Indivíduos acima de 30 anos: A principal é a doença arterial coronária. As valvulopatias adquiridas, o prolapso da válvula mitral, a miocardiopatia hipertrófica são responsáveis por 5% dos eventos.
Como evitar:
1- Realizar avaliação específica cardiológica e dos outros órgãos envolvidos no exercício, ante do início das atividades e cada 1 ano.

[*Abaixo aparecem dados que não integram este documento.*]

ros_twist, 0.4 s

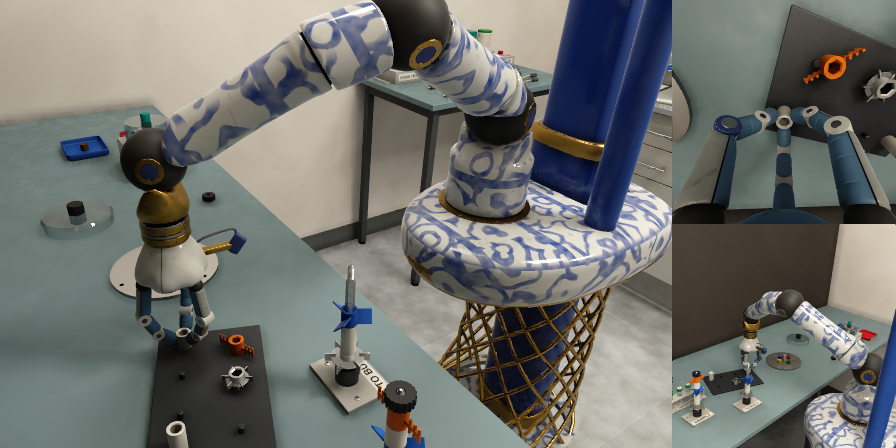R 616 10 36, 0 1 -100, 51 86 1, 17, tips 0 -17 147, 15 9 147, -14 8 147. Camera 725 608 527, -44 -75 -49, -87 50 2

2- Pacientes com sintomas desagradáveis durante o exercício: taquicardia, tontura, enjôo, falta de ar, dor de cabeça, desmaio, dor na região do peito, devem parar as atividades e procurar com urgência seu médico.
3- Respeitar os limites de cada corpo, para isso é indispensável uma completa avaliação física, pois não espere ficar cansado para diminuir ou parar seu exercício, pode ser tarde demais.
Conclusão:
A Medicina esportiva e a Educação Física, nos dias de hoje, conseguem uma ótima avaliação e condução de cada indivíduo, para que ele consiga os maiores benefícios com os menores custos. Vale a pena investir nisso.